Web searchingOne of the few well-attended sessions was led by Ran Hock, principal of Online Strategies and author of The Extreme Searcher's Guide to Web Search Engines. Hock provided seven practical searching tips: 1) no search engine covers everything; 2) different search engines miss different things; 3) retrieving large numbers of results is not necessarily bad; 4) all search engines offer advanced search techniques to improve results; 5) meta-search engines are not the same as search engines; 6) Google is great but not the only search engine; and 7) be prepared for changes in all search engines.
Hock recommended Search Engine Watch (www.searchenginewatch.com) and Search Engine Showdown (www.notess.com) for making comparisons. Studies show that the number and depth of web sites indexed by each search engine varies. Every engine may retrieve unique, relevant information for a specific search. Meta-search engines like Vivisimo, DogPile, Meta Crawler, and Search.com provide only the top ten to 20 hits from any one search engine. For a search to be comprehensive, use several different engines and go directly to the search engines themselves.
In addition to indexing selectively, all of the most popular search engines have different proprietary ranking methods. But since all are relevance-ranking search engines, the number of items they retrieve is not nearly as important as the ranking order. The most relevant items should be in the first few screens. Hock got the biggest laugh when he reminded the audience that they are never obligated to look at every single item retrieved. All of these search engines have advanced search features, including Boolean logic, truncation, field searching, and phrase searching.
Hock acknowledged that Google is the favorite search engine because it allows searching for multiple formats (including PDF), indexes a large number of web sites, and factors popularity in its relevance ranking. Not even Google, however, will retrieve everything for a search-for example, its current news coverage is not as good as AllTheWeb. Google also does not offer features like truncation and the NEAR proximity operator, available on AltaVista. Finally, no search engine stays the same for long. The interface, ranking algorithms, advanced features, and depth of indexing may change without notice.
The hidden webChris Sherman and Gary Price, coauthors of The Invisible Web, revealed secrets of the hidden web. Expert searchers should not only search multiple search engines, they should also remember that valuable material is often not indexed by any search engine and available only if you know the URL.
Materials may be hidden because the producer has barred crawlers or failed to include sufficient metadata or for other reasons. Some examples of these so-called hidden or opaque web resources include materials from the U.S. House of Representatives and Congressional Research Service, videos from sources like PBS, and pages that are dynamically created from a customized search at a web site (such as the Census Bureau site).

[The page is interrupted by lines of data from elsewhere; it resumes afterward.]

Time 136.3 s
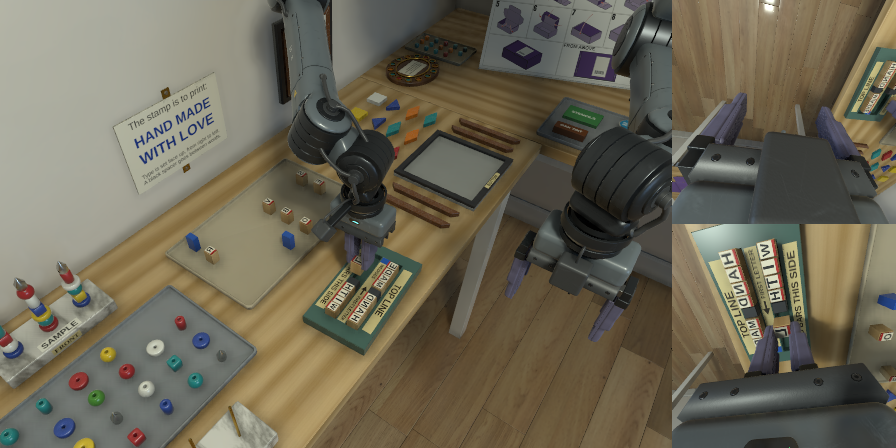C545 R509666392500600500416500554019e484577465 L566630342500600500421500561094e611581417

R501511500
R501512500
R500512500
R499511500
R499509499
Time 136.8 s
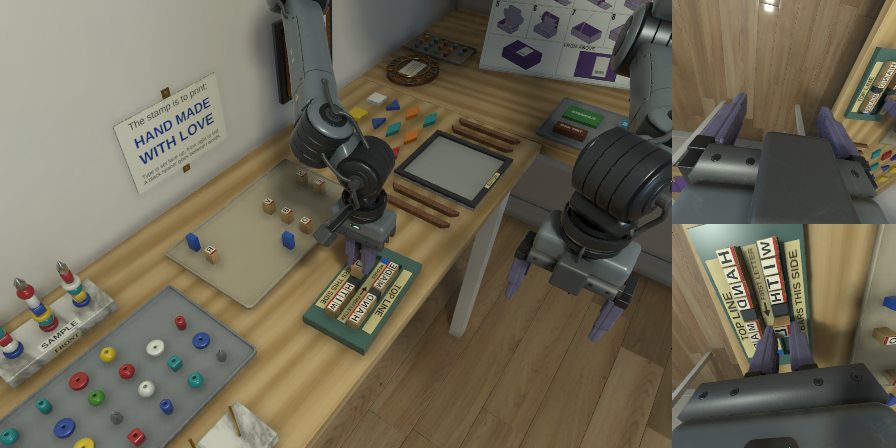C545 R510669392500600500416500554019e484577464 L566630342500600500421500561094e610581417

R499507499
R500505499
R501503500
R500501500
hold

Deception on the webAn eye-opening talk for all web searchers was 'Lies, Damn Lies, and the Internet' by Anne Mintz, director of knowledge management, Forbes, Inc. Mintz is the editor of Web of Deception: Misinformation on the Internet, available in September from CyberAge Books. Mintz showed web sites that purposely mislead. A Martin Luther King site, for example, appears legitimate but is actually the product of a white supremacist hate group. A site that mirrors the World Trade Organization (WTO) web site is actually put together by opponents of the WTO and includes purposely erroneous information.

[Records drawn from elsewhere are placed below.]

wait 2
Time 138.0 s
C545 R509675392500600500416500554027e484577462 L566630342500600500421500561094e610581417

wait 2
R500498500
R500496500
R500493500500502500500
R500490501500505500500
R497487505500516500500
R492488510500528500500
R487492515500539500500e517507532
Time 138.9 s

Mintz gave tips to help searchers protect themselves from deceptive web sites. She recommends checking register.com to determine who owns the domain name; reviewing documented hoaxes or urban legends on www.snopes2.com; scrutinizing the language on a site for inappropriate words, vulgar language, or grammatical errors; and verifying everything in multiple sources. Clearly, the reference librarian's old rule of verifying with three sources is more important than ever in the web environment.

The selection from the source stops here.